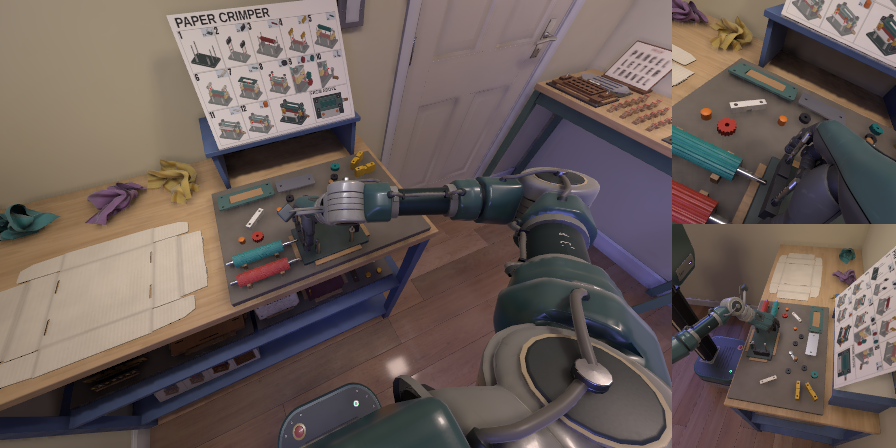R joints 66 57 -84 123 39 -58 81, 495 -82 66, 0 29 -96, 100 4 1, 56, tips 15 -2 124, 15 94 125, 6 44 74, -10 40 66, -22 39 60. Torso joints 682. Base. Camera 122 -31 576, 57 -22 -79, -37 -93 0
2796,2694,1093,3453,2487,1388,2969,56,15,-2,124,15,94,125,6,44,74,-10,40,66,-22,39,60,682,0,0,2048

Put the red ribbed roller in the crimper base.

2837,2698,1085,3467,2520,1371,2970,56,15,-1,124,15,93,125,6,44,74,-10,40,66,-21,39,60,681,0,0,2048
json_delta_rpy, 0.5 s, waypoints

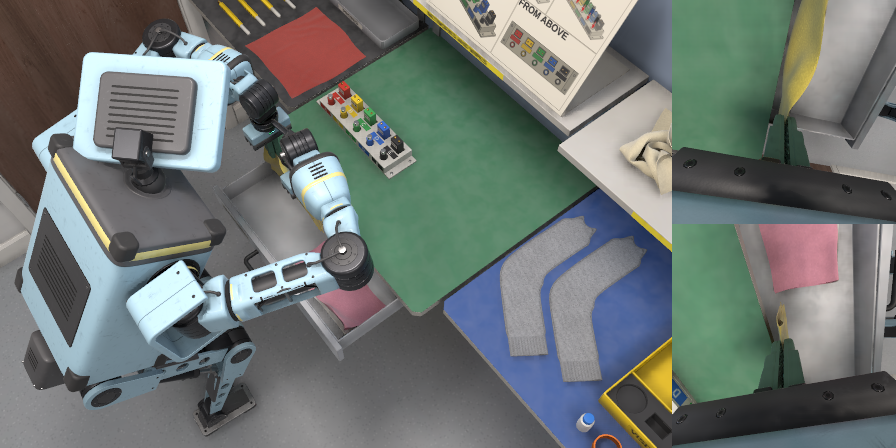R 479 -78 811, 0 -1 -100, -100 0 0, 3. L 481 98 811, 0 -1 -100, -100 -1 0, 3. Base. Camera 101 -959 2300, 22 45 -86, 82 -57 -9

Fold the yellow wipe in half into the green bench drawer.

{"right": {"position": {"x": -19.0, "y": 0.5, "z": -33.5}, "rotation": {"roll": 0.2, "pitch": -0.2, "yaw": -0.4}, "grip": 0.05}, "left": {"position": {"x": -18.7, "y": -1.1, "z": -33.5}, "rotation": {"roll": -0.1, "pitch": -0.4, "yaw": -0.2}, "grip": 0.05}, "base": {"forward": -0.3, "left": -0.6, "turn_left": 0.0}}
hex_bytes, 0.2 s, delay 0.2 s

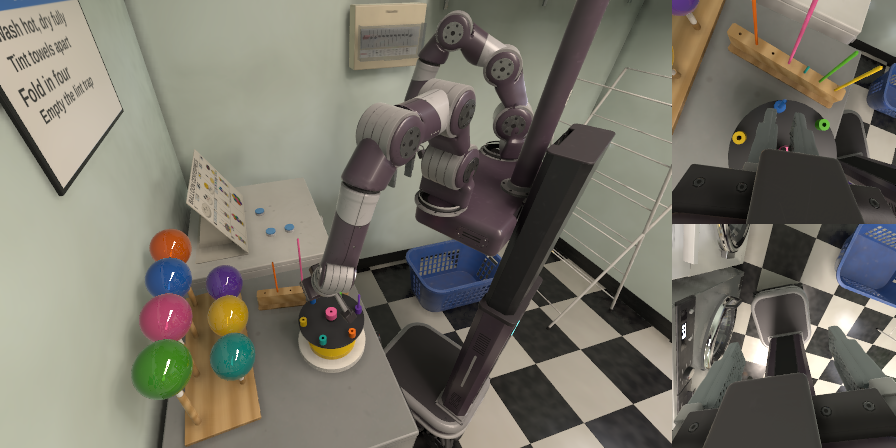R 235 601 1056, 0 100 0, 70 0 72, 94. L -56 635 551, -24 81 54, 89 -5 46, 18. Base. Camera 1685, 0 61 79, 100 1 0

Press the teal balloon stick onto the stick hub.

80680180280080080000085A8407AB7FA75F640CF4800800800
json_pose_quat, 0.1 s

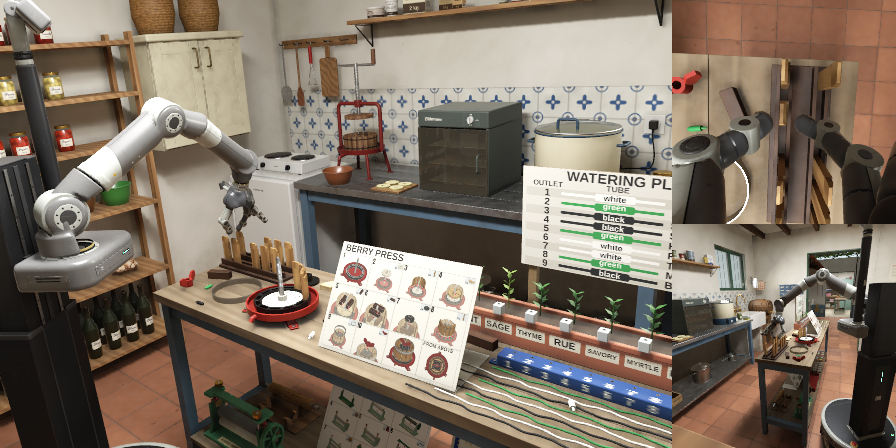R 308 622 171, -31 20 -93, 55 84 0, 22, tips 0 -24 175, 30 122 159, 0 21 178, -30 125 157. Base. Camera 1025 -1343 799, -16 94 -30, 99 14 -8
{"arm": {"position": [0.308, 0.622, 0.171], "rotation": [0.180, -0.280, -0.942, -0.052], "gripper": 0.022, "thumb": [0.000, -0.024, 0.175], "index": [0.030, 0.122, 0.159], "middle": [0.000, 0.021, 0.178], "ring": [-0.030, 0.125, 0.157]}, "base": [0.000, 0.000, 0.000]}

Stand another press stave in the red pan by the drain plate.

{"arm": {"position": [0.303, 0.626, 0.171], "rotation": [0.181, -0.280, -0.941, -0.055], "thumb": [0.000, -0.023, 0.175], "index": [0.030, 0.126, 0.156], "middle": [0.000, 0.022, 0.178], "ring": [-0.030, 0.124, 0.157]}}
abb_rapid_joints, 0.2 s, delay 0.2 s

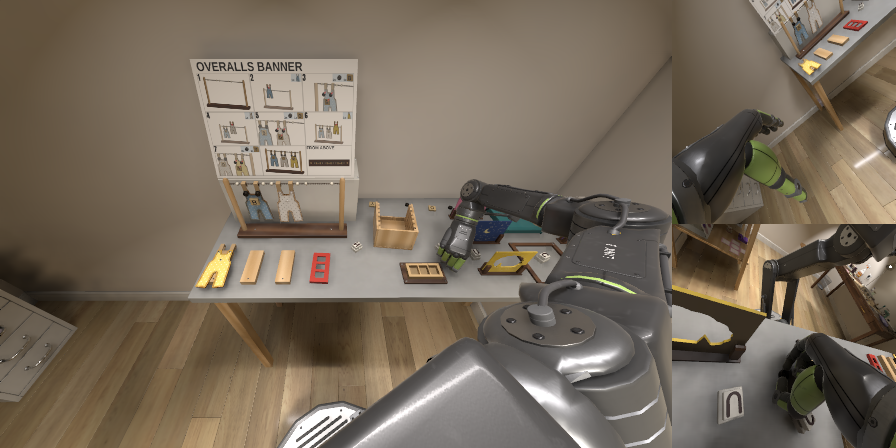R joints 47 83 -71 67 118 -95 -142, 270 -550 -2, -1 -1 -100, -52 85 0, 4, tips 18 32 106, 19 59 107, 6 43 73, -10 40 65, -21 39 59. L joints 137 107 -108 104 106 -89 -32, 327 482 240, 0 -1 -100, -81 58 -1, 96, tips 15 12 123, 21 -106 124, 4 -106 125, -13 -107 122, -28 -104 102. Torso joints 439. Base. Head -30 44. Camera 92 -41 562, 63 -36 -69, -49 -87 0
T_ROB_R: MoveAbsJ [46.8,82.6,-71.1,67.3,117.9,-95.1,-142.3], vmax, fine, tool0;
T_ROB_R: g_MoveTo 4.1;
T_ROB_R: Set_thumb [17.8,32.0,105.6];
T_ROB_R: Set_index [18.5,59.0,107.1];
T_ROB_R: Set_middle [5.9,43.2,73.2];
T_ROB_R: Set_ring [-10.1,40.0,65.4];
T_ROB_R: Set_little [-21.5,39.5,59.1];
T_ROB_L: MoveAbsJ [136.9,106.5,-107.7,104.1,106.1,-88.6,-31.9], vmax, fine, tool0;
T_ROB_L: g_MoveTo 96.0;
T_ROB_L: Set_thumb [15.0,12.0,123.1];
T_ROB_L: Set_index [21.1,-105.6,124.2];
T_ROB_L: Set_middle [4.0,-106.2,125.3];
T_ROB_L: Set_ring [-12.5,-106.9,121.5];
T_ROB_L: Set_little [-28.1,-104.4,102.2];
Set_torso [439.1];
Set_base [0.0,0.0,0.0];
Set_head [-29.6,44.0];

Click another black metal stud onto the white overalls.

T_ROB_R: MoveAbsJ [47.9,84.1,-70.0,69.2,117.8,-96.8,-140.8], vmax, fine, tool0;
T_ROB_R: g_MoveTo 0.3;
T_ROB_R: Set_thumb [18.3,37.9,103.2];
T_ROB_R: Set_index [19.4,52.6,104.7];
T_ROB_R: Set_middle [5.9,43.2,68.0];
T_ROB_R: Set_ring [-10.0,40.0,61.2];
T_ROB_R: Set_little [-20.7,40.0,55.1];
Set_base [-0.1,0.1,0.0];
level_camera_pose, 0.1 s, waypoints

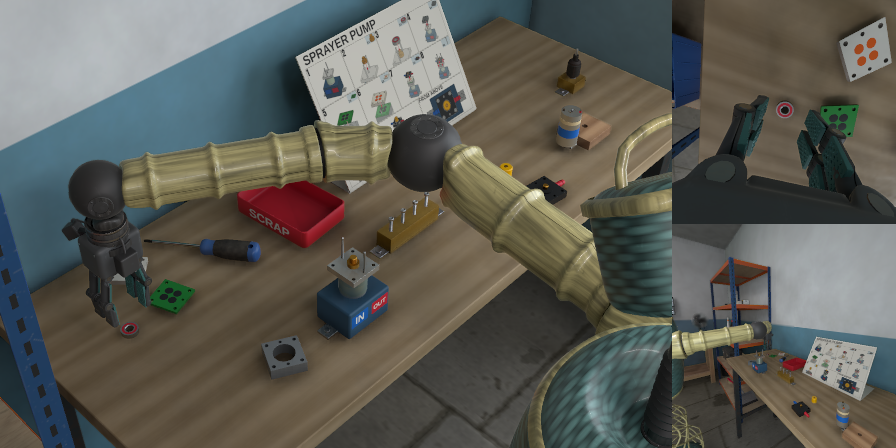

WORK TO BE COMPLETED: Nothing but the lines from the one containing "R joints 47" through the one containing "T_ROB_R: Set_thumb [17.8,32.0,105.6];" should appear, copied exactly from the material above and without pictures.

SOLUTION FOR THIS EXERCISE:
R joints 47 83 -71 67 118 -95 -142, 270 -550 -2, -1 -1 -100, -52 85 0, 4, tips 18 32 106, 19 59 107, 6 43 73, -10 40 65, -21 39 59. L joints 137 107 -108 104 106 -89 -32, 327 482 240, 0 -1 -100, -81 58 -1, 96, tips 15 12 123, 21 -106 124, 4 -106 125, -13 -107 122, -28 -104 102. Torso joints 439. Base. Head -30 44. Camera 92 -41 562, 63 -36 -69, -49 -87 0
T_ROB_R: MoveAbsJ [46.8,82.6,-71.1,67.3,117.9,-95.1,-142.3], vmax, fine, tool0;
T_ROB_R: g_MoveTo 4.1;
T_ROB_R: Set_thumb [17.8,32.0,105.6];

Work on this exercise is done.